Retrieval After RAG: Hybrid Search, Agents, and Database Design — Simon Hørup Eskildsen of Turbopuffer
Most important take away
Turbopuffer is positioning itself as the search engine for unstructured data in the AI era, built on a fundamentally different storage architecture (all-in on NVMe SSDs and object storage) that existing databases cannot easily replicate. Simon argues we are in a once-every-15-years moment where a new workload (connecting massive data to AI), a new storage architecture, and the need to implement every query plan converge to create the conditions for a generational database company.
Chapter Summaries
Simon’s Background and Danish Roots
Simon grew up in Denmark and left at 18 to work at Shopify in Canada. He credits Danish culture’s “ruthless pragmatism” and focus on aesthetics as formative influences. He joins a lineage of legendary Danish programmers including Bjarne Stroustrup (C++), Rasmus Lerdorf (PHP), and Anders Hejlsberg (TypeScript/C#).
A Decade at Shopify Scaling Databases
Simon spent nearly a decade at Shopify on the infrastructure team, primarily focused on keeping the site up under massive scale — sometimes handling a million requests per second during flash sales. The hardest database to scale was self-hosted Elasticsearch, which was aggravating to operate and held back projects.
What Turbopuffer Is
Turbopuffer is a search engine specialized in full-text search and vector search — the system that holds the world’s knowledge in “full fidelity and truth” as the complement to LLM weights which compress reasoning but cannot hold all knowledge. It is the search layer that connects data to AI.
Three Conditions for Building a Generational Database Company
Simon outlines three conditions that align roughly every 15 years: (1) A new workload that means every company will have data in your database — connecting large amounts of data to AI. (2) A new storage architecture predecessors cannot easily adopt — going all-in on NVMe SSDs and object storage with no consensus layer. (3) Over time, implementing every query plan because users expect to ask any question once their data is in your database.
Radical Transparency with Investors
Simon told his lead investor that if Turbopuffer did not have product-market fit by year’s end, he would return all the money. His philosophy: “When I don’t know how to play a game, I just play with open cards.”
Summary
Actionable Insights
- The “15-year database cycle” framework: When evaluating infrastructure startups or deciding what to build, look for the convergence of (1) a new universal workload, (2) a new storage architecture that incumbents cannot easily adopt, and (3) the need to eventually support every query pattern.

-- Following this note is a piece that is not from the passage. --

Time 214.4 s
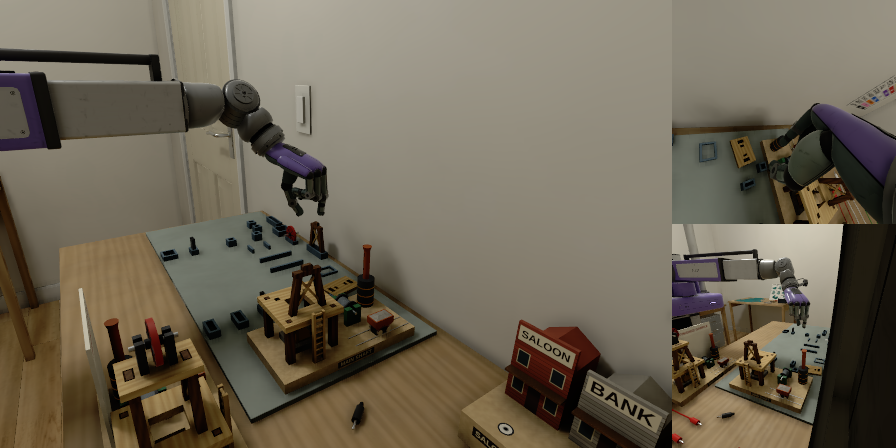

- Go all-in on object storage for simplicity: Turbopuffer’s architecture has no consensus layer and stores everything in object storage. You could turn off every server and lose no data. This radically simplifies operations and is a pattern worth adopting for new data systems.
- Hybrid search (full-text + vector) is the current best practice: Pure vector search has limitations. Combining full-text search with vector search yields better retrieval results for AI/RAG applications. Invest in hybrid search rather than relying on embeddings alone.
- Elasticsearch’s pain points remain an opportunity: If you are self-hosting Elasticsearch, the operational burden is real. Consider newer purpose-built alternatives (Turbopuffer, Typesense, Meilisearch) especially for AI-connected workloads.
Career Advice
- Radical honesty as a founder strategy: Simon told investors he would return their money if the product didn’t find PMF. “Play with open cards” built trust rather than destroying it. Transparency with stakeholders is a differentiator.
- Danish culture’s “ruthless pragmatism” — focus on what works, not what’s impressive — is a transferable mindset for engineering careers.